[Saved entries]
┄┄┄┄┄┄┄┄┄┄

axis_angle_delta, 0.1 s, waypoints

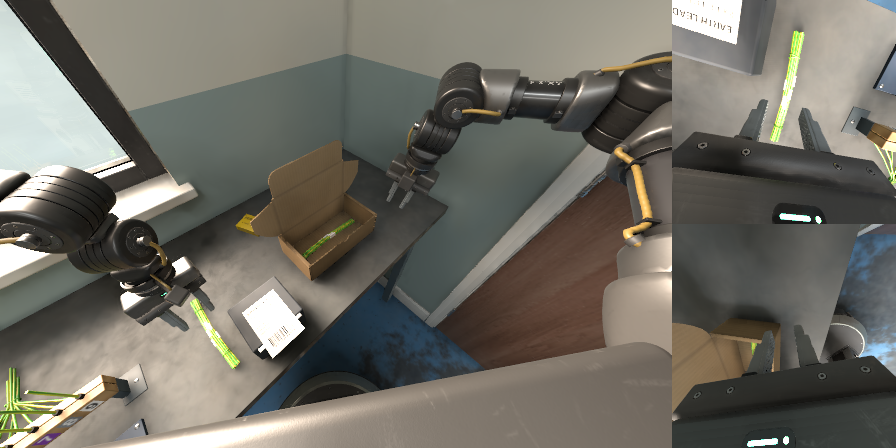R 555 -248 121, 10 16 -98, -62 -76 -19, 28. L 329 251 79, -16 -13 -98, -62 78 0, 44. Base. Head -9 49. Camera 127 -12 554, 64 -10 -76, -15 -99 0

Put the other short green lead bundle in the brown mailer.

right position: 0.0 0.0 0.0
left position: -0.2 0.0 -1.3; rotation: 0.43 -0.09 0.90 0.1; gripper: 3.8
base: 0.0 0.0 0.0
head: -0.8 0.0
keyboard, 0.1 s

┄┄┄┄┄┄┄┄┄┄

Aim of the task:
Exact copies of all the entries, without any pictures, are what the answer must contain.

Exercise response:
axis_angle_delta, 0.1 s, waypoints

R 555 -248 121, 10 16 -98, -62 -76 -19, 28. L 329 251 79, -16 -13 -98, -62 78 0, 44. Base. Head -9 49. Camera 127 -12 554, 64 -10 -76, -15 -99 0

Put the other short green lead bundle in the brown mailer.

right position: 0.0 0.0 0.0
left position: -0.2 0.0 -1.3; rotation: 0.43 -0.09 0.90 0.1; gripper: 3.8
base: 0.0 0.0 0.0
head: -0.8 0.0
keyboard, 0.1 s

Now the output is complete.